Readers’ wildlife photos

May 21, 2021 • 8:00 am

Here are some travel photos by Joe Dickinson. You can enlarge them by clicking on them, and Joe’s captions are indented.

Here is a second set of my favorite photos.

This is a diverse collection of cacti in Baja California.  I can’t identify the species.

This is a campsite in Nine Mile Canyon, Utah, with my wife and our dog, Ruby.  We purchased the camper van when I retired in 2002 and passed it along to her brother-in-law just a few months ago.

Oregon coast near Canon Beach:

The Disney Concert Hall in Los Angeles:

Our Granddaughter, Erin, on Hilton Head Island, South Carolina.  I always imagine her saying “I hereby claim this land in the name of…”  We just attended her high school graduation.  Time flies.

My wife and I on the stairs down to Point Reyes Light.

Kolob Canyon in the redrock area of southern Utah, winter.
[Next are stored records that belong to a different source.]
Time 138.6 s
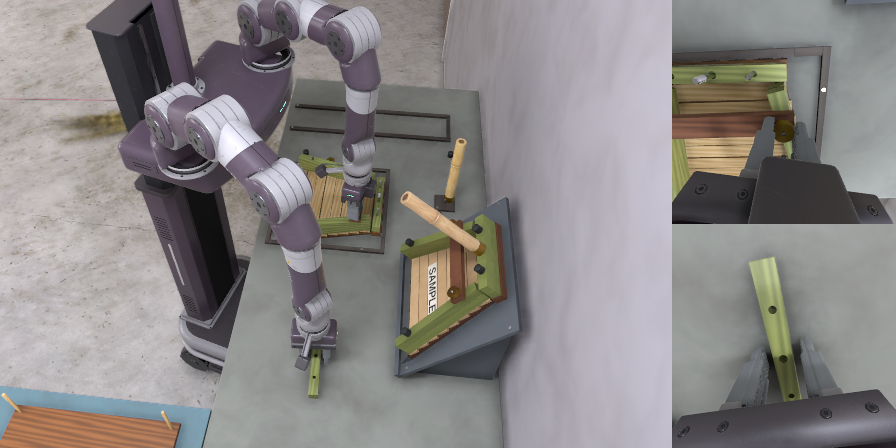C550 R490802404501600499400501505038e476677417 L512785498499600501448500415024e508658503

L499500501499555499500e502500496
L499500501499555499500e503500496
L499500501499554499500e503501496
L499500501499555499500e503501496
Multnomah Falls along the Oregon side of the Columbia Gorge.  We plan to cruise that canyon in a few months.

A personal indulgence if I may.  I am an amateur horn player and had just received a replica of an early 19th century horn of the type that Mozart and Beethoven wrote for, pictured with some typical music written for horns in that style.  The smaller circle is one of a set of interchangeable “crooks” that put the horn into different keys.

Another shot along the Oregon coast, near Coos Bay, I think.

Our dog, Ruby, in deep snow at a cabin we had in the Wasatch mountains near Salt Lake City.  She had, shall we say, an unfortunate affinity for snow.

Finally, a view from Zabriskie Point in Death Valley. [JAC: I spent a lot of time in this locality while collecting and releasing flies in California, and there’s a movie called “Zabriskie Point” filmed by Antonioni in 1969. It’s not a very good movie.]

11 thoughts on “Readers’ wildlife photos

  1. Thanks for the lovely photos, Joe. Some of my favorite places: Pt. Reyes and Utah. Climbed Zabriskie Point on a very hot summer day. Agree that the movie’s nogreat shakes.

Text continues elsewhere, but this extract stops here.